The amoeba was discovered at a hot spring in California’s Lassen Volcanic National Park.
Credit: Dukas/Getty Images
A newly discovered single-cell amoeba has broken the temperature record for eukaryotic organisms with a cell wall and an internal cell nucleus, reports a new paper in Nature. The aptly named Incendiamoeba cascadensis (translation: “fire amoeba from the cascades”) was able to tolerate surrounding water temperatures of up to 63 degrees Celsius (145.4 Fahrenheit) and still reproduce. It entered a dormant (but recoverable) state at 70 degrees C (158 F), blowing right past the previous record of 60 degrees.
Angela Oliverio and fellow Syracuse microbiologist Beryl Rappaport discovered the amoeba at Lassen Volcanic National Park in northern California’s Cascade mountain range. When sampling from a hot stream, the researchers observed the amoeba growing at 57 degrees C, a temperature it typically encounters in natural streams. They then raised the temperature further to 60, 64, and even 70 degrees C, and the amoeba was completely fine.
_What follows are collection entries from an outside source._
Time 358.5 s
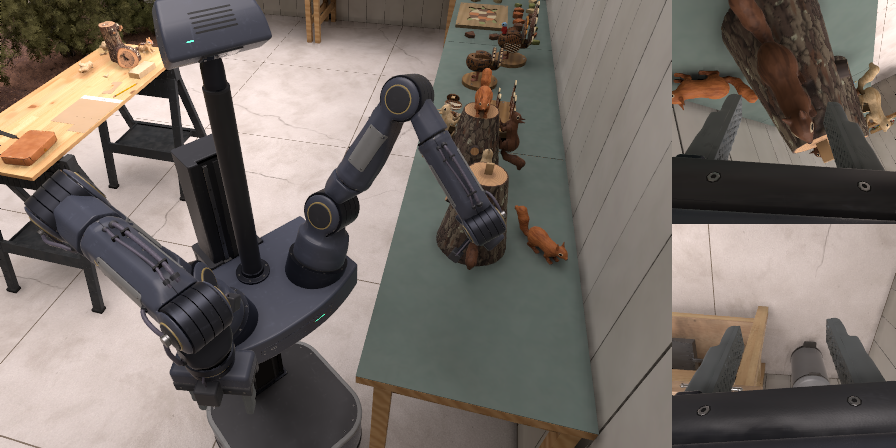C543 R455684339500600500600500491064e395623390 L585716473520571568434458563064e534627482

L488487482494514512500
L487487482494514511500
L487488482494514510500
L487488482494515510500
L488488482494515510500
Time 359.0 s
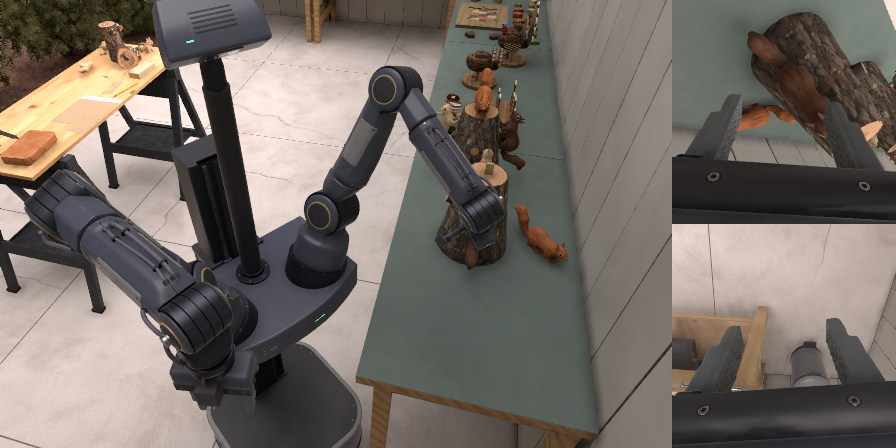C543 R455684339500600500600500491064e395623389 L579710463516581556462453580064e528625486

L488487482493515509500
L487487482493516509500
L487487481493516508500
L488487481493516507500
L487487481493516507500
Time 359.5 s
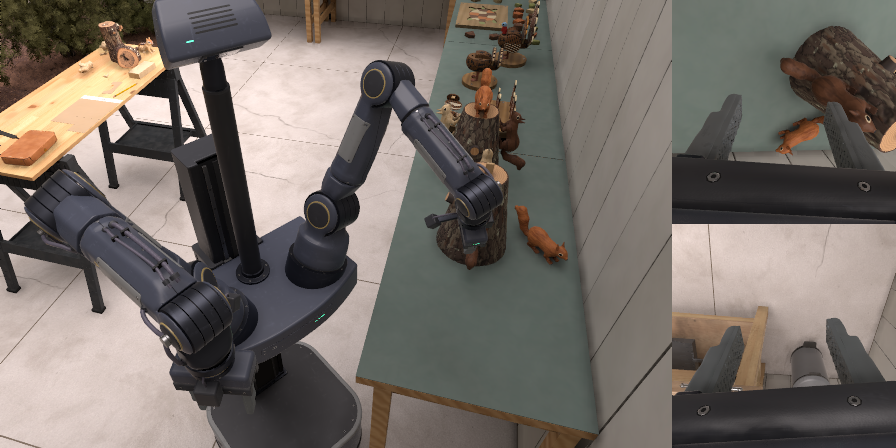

Credit: Natalie Petek-Seoane from the preprint by H. Beryl Rappaport et al./bioRxiv
Bacteria can typically survive temperatures far in excess of what organisms with cell walls and nuclei can manage, but this fire amoeba bucks the trend and was still reproducing well in excess of temperatures that would cause devastating harm to most multicelled organisms. Although it doesn’t come close to the 122-degree record for bacteria to reproduce, it’s still well in excess of what human beings and animals can manage, and a real leap from the previous fungal record holders.
Such discoveries are not only academically interesting; they also fundamentally change our understanding of what these kinds of eukaryotes are capable of. If they can manage these kinds of high temperatures, what other conditions might they survive in? These kinds of hyper-capable creatures could hold the secrets to future drug development and help guide the search for extraterrestrial life.
As the scientists also point out, they examined only one stream in this extreme environment. What are the chances they found the only interesting amoeba there? It sounds like they’ll be back soon to see what else is just waiting to be discovered.